Kids should be fine.
All around the car are some strange features that feel borderline unfinished. You can’t release and move the sun shields, the passenger-side vanity mirror started sliding off its glue in our test car, there’s exposed foam under the hood, and pot-markings on the underside of the hood panel that don’t look great (I was assured this was inconsequential and normal when I asked why it didn’t feature any cool exposed carbon, like the Lexus RC F Track Edition, etc.), and if you push the button to raise the rear spoiler when parked, the space underneath in the opening is just exposed plastic or carbon framework that is begging for some sort of panel to cover it up.
And my final complaint is about noise. The 1 drives incredibly. It’s capable and even a little surprising, to both driver and those who may not expect this car to get from 0 to 60 mph in 4.2 seconds. The trouble is it won’t sound as fast as it is.
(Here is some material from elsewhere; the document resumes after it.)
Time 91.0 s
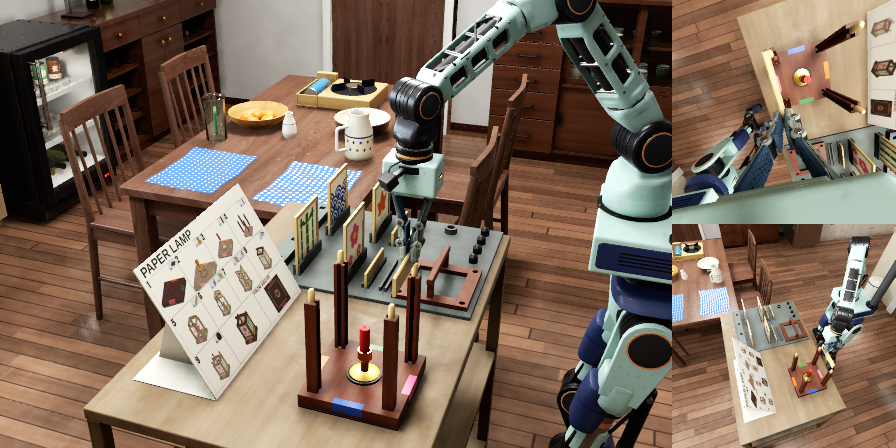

While the exhaust note is clearly intentional, it’s not very passionate. At the end of the day it’s a four-cylinder, and it sounds like it. I just wish it had a character that better reflected the fun of the car. On the other hand, Polestar is sparing us from the manufactured cracks and pops I hate, or BMW’s synthesized “generic inline-six noise.”
Money no object, the Polestar 1 is just about the perfect GT car for anyone who didn’t mentally die and process into a Porsche-driving stock-package boomer zombie reincarnated as a grey Patagonia vest and khakis back at their ivy league college.
But at $155,000, you’re getting a Volvo interior, Volvo design, hard lean-in on touring and not sporting, and you have to plug the fucker in like it’s the family iPad.
But it’s also the first Polestar, it drives incredibly, and it’s not what anyone else is driving. Maybe it makes you feel like you’ve made a marginal improvement on killing the planet slower. No one will ever want to sit in your back seat. And! It looks amazing. All good things.
You also don’t have to buy it! Just pay to borrow it for a few years and make someone else deal with the depreciation. It’s your life.
I just hope Polestar doesn’t get lost in the mix of electric Volvos and Geely startups.